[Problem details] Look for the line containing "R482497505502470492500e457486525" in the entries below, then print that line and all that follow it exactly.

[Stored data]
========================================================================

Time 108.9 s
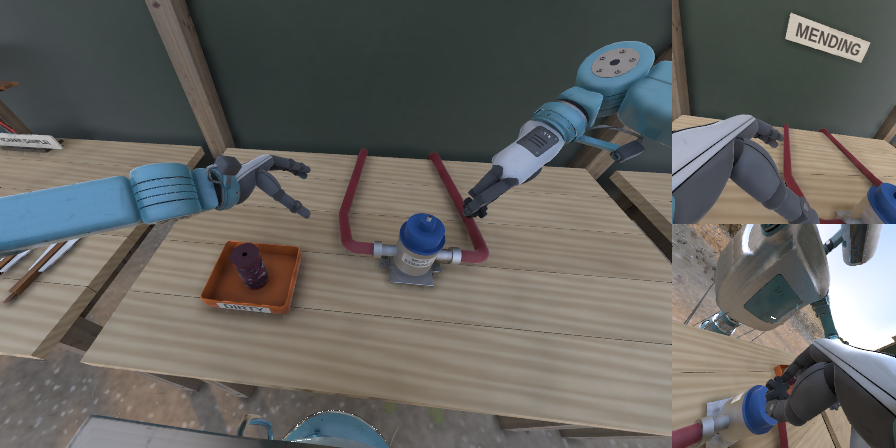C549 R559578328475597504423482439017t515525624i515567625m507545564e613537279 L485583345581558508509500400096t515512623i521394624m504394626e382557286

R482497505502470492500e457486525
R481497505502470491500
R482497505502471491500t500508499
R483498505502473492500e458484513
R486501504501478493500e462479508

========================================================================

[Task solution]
R482497505502470492500e457486525
R481497505502470491500
R482497505502471491500t500508499
R483498505502473492500e458484513
R486501504501478493500e462479508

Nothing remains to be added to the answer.